Für den BOB geht es bergauf und bergrunter, Kurve links, Kurve rechts. Botnang ist ein kleiner Bezirk, doch links und rechts der Straßenbahnschienen geht es oftmals steil nach oben. Gekonnt manövriert Schäfer den Bus durch die engen und zugeparkten Straßen. Von der Chopinstraße, wo die Dächer der schicken Häuser auf Straßenniveau sind, weil sie so tief in den Hang gebaut wurden, bis hin zum Bauernwald, der zu Fuß auch für jüngere Semester eine Herausforderung darstellt: Konzentration und das Bremspedal sind des Fahrers wichtigste Werkzeuge, im Winter umso mehr. Ein Linienbus, so Schäfer, würde hier gar nicht fahren können.

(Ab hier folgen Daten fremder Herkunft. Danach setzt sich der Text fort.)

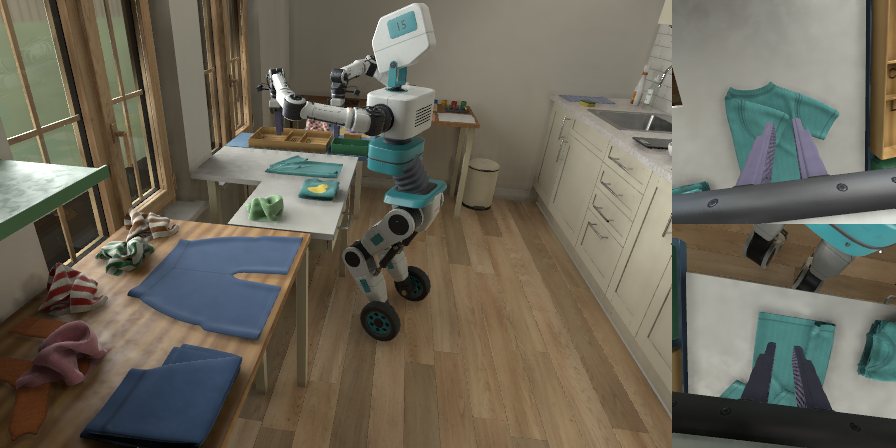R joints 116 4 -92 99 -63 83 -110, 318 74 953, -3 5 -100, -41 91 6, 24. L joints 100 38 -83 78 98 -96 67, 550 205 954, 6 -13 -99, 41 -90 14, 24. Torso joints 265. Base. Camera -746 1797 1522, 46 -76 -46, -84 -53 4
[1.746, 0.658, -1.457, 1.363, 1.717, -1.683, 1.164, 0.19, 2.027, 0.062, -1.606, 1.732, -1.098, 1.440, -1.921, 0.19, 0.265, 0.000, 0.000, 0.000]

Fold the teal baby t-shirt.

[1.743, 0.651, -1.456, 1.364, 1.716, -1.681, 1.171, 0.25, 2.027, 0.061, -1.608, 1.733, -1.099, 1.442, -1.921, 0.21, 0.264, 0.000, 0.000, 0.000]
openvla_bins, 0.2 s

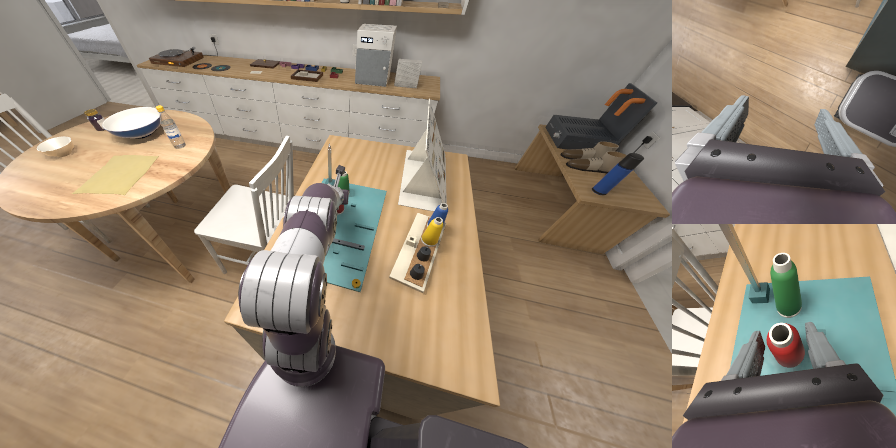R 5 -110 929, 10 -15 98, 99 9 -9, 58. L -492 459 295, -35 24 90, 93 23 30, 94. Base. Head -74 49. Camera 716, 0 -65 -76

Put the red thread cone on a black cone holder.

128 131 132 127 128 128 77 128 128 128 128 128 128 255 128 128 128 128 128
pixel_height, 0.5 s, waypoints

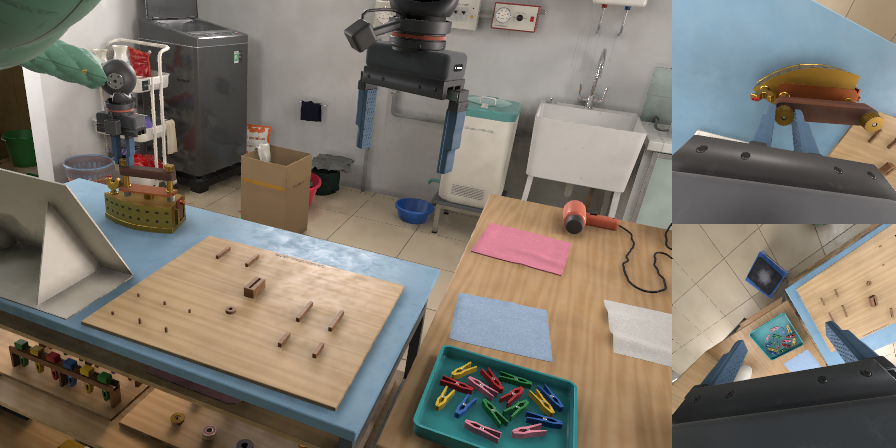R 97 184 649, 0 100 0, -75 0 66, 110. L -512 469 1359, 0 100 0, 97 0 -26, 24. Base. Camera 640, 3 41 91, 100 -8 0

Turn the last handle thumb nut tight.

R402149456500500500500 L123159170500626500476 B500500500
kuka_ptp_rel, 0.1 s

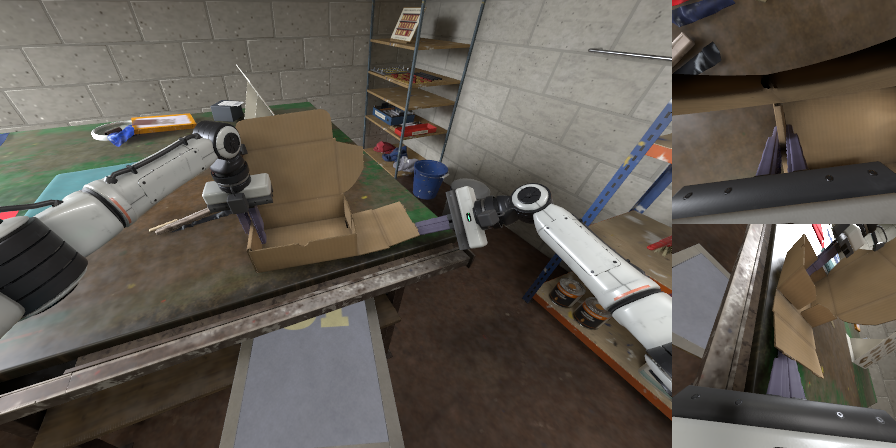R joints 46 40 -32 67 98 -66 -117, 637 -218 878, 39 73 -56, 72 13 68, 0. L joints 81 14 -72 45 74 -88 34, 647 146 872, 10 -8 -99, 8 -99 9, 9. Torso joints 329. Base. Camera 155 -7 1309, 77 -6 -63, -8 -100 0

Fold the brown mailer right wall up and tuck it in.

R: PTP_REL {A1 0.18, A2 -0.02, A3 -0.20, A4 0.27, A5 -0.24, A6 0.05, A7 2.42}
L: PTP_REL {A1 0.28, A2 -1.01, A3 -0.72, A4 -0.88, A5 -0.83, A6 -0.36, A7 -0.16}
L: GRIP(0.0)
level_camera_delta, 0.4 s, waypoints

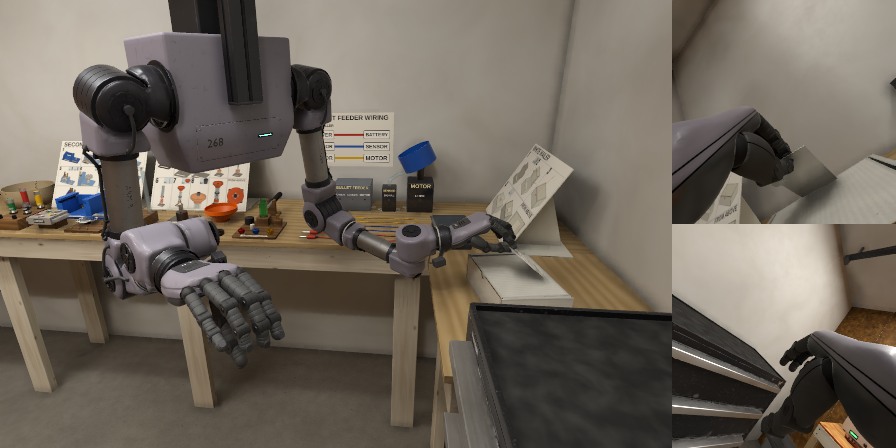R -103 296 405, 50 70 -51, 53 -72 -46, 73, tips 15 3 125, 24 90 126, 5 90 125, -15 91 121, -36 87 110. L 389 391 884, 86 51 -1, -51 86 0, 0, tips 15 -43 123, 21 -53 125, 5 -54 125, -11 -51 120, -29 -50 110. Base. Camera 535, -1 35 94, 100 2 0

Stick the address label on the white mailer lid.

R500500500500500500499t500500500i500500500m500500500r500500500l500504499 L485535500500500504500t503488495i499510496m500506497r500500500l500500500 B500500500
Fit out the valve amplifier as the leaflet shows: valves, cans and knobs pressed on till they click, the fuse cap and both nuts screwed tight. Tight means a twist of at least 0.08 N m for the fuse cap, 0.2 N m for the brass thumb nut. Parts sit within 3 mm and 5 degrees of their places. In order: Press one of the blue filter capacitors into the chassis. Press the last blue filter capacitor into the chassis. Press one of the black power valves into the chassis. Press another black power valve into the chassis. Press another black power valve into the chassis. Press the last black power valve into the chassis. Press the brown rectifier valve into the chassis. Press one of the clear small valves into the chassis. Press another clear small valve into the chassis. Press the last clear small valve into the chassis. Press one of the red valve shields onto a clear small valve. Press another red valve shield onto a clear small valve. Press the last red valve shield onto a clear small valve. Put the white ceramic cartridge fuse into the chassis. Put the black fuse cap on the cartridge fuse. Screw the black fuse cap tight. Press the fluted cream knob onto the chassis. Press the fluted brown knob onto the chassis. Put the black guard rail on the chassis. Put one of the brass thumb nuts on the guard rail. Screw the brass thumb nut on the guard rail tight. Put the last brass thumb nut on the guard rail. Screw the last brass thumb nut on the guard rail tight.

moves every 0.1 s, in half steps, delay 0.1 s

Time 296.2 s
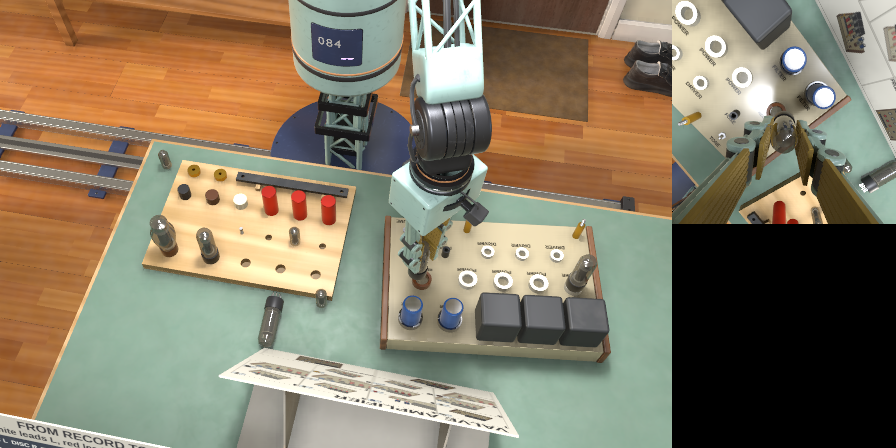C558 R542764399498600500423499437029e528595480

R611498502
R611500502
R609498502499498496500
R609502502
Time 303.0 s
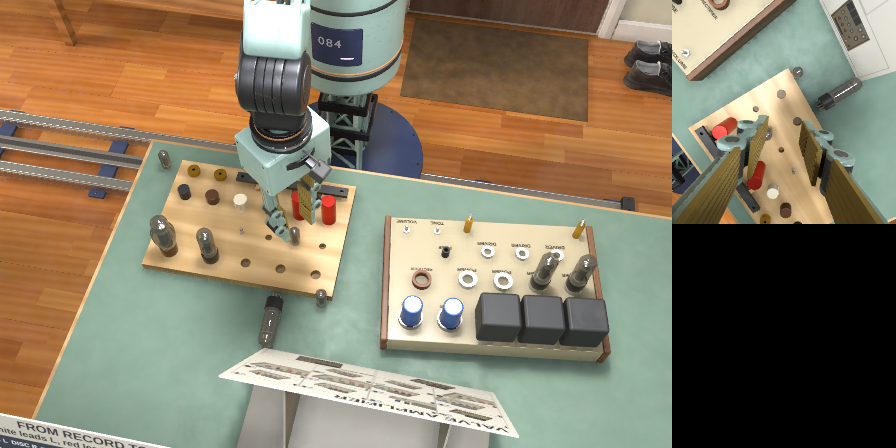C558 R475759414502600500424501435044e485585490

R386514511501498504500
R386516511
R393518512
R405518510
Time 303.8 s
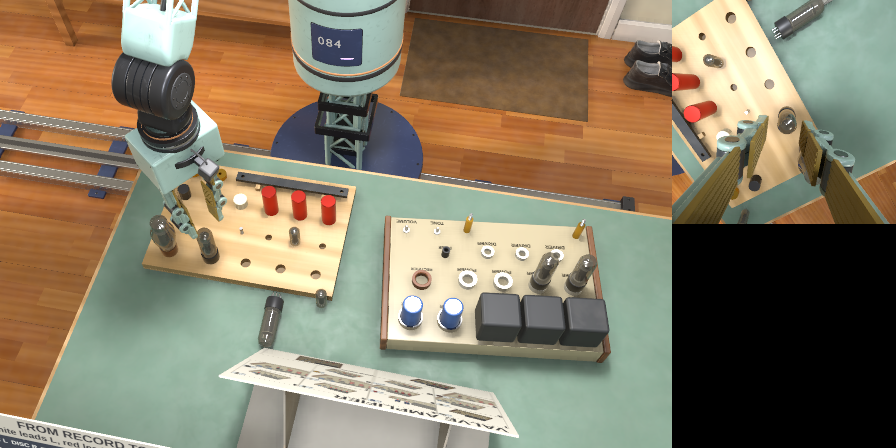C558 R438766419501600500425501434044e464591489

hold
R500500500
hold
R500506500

Der Abstecher ist auch mal drin

Den Preis für den schönen Ausblick können viele Alte in dem überalterten Bezirk nicht mehr bezahlen. „Viele Menschen könnten hier gar nicht mehr wohnen, wenn es den Bus nicht gäbe“, sagt eine ältere Dame. Als sie aussteigt, bedankt sie sich bei Schäfer: „Wenn wir sie nicht hätten.“ Der hievt ihren Einkaufswagen raus und nimmt den Dank mit einem Lächeln an. Als es im BOB gerade etwas leerer ist, setzt Schäfer eine andere Frau mit ihren Einkäufen vor der Haustür ab. Zwar liegt ihre Straße nicht direkt auf der Tour, „aber das kann man schon mal machen“, sagt er..

„Ich wollte etwas Soziales machen“, sagt Schäfer. In der Werbung sei er tätig gewesen, dann habe er seine Firma verkauft. Dass er sich in seinem direkten Umfeld engagieren kann, ist dem Botnanger wichtig. Ja, seine Arbeit ist anstrengend, nicht nur, weil er danach schauen muss, dass genügend Fahrer da sind und er noch nicht weiß, wie er die Sommerferien abdecken kann. Sondern auch, weil er viel Persönliches erfährt: Tod, Krankheit und Sorgen sind alltägliche Themen. „Immer wieder sterben uns Gäste weg. Manchmal wird einem das etwas viel“, sagt er. Lange kann er sich jedoch nicht mit trüben Gedanken aufhalten. An der Straße steht schon der nächste Gast. Der Mann winkt zwar nicht, aber Schäfer weiß, dass er mitwill.